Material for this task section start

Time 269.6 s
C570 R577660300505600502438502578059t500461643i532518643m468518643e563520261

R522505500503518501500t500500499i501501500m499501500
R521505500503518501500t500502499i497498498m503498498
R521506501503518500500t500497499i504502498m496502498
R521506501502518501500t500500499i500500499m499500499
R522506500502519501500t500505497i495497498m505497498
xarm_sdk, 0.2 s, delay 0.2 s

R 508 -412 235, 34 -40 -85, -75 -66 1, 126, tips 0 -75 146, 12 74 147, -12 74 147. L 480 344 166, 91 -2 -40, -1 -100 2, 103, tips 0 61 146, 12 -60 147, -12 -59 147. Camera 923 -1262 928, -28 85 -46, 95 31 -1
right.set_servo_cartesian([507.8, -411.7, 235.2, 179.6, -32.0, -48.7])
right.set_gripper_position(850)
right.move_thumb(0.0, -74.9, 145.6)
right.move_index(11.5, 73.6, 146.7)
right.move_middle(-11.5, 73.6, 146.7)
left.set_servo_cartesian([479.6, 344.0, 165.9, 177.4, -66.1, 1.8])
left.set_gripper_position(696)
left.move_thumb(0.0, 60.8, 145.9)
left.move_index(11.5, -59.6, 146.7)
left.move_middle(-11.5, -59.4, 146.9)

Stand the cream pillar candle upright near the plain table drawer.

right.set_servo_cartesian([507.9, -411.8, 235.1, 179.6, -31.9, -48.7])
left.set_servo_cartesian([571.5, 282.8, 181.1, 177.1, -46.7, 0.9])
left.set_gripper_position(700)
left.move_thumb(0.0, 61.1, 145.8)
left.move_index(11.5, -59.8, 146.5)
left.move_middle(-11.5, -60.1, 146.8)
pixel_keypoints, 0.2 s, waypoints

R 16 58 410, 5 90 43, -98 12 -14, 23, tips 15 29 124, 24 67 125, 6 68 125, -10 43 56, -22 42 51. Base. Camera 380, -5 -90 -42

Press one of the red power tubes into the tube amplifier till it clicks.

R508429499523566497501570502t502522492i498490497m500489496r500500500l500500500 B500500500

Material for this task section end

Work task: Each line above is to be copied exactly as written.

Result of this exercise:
Time 269.6 s
C570 R577660300505600502438502578059t500461643i532518643m468518643e563520261

R522505500503518501500t500500499i501501500m499501500
R521505500503518501500t500502499i497498498m503498498
R521506501503518500500t500497499i504502498m496502498
R521506501502518501500t500500499i500500499m499500499
R522506500502519501500t500505497i495497498m505497498
xarm_sdk, 0.2 s, delay 0.2 s

R 508 -412 235, 34 -40 -85, -75 -66 1, 126, tips 0 -75 146, 12 74 147, -12 74 147. L 480 344 166, 91 -2 -40, -1 -100 2, 103, tips 0 61 146, 12 -60 147, -12 -59 147. Camera 923 -1262 928, -28 85 -46, 95 31 -1
right.set_servo_cartesian([507.8, -411.7, 235.2, 179.6, -32.0, -48.7])
right.set_gripper_position(850)
right.move_thumb(0.0, -74.9, 145.6)
right.move_index(11.5, 73.6, 146.7)
right.move_middle(-11.5, 73.6, 146.7)
left.set_servo_cartesian([479.6, 344.0, 165.9, 177.4, -66.1, 1.8])
left.set_gripper_position(696)
left.move_thumb(0.0, 60.8, 145.9)
left.move_index(11.5, -59.6, 146.7)
left.move_middle(-11.5, -59.4, 146.9)

Stand the cream pillar candle upright near the plain table drawer.

right.set_servo_cartesian([507.9, -411.8, 235.1, 179.6, -31.9, -48.7])
left.set_servo_cartesian([571.5, 282.8, 181.1, 177.1, -46.7, 0.9])
left.set_gripper_position(700)
left.move_thumb(0.0, 61.1, 145.8)
left.move_index(11.5, -59.8, 146.5)
left.move_middle(-11.5, -60.1, 146.8)
pixel_keypoints, 0.2 s, waypoints

R 16 58 410, 5 90 43, -98 12 -14, 23, tips 15 29 124, 24 67 125, 6 68 125, -10 43 56, -22 42 51. Base. Camera 380, -5 -90 -42

Press one of the red power tubes into the tube amplifier till it clicks.

R508429499523566497501570502t502522492i498490497m500489496r500500500l500500500 B500500500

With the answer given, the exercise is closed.